As all recent Chromebooks, the boot process for coral boards is based on Coreboot and Depthcharge.

In order to make Chromebooks usable in a LAVA lab, Depthcharge needs to be modified to include some additional features such as TFTP support, the ability to pass a ramdisk parameter to x86_64 kernels and enabling the command line interface. We keep these changes for every Chromebook board in this repo, each branch adds the appropriate changes to a particular board starting on a specific base version.

Chrome OS firmwares contain some binary blobs that we can’t build from scratch, so a way to generate a firmware with a modified version of Depthcharge is to take a release firmware binary from Google and replacing the payload with a custom modified Depthcharge binary built from the branch above.
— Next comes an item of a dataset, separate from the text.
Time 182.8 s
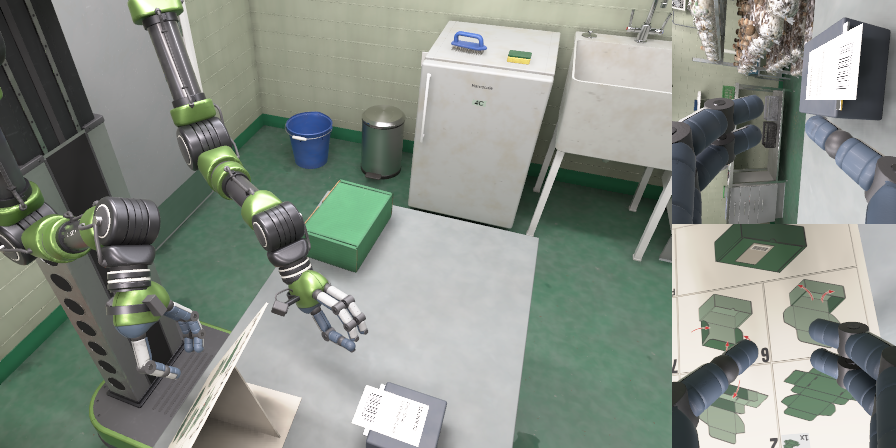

More info in the documentation of the firmware-tools repo.

Chromebook bootup in a LAVA setup

Chromebooks used in a LAVA environment will boot a Linux kernel through TFTP. In order to do this, LAVA will access the Depthcharge CLI through a serial terminal and enter the appropriate commands there. Assuming the Chromebook has a network link to a DHCP and TFTP server, a Linux kernel can be booted like this:

(depthcharge): tftpboot dhcp bzImage args initrd.cpio.gz

The first line configures the network interface in Depthcharge using DHCP and the second one boots a Linux kernel. This assumes that the TFTP server is serving the kernel binary (bzImage), the initrd (initrd.cpio.gz) and a plain text file containing the kernel command line arguments (args), which will be board-specific.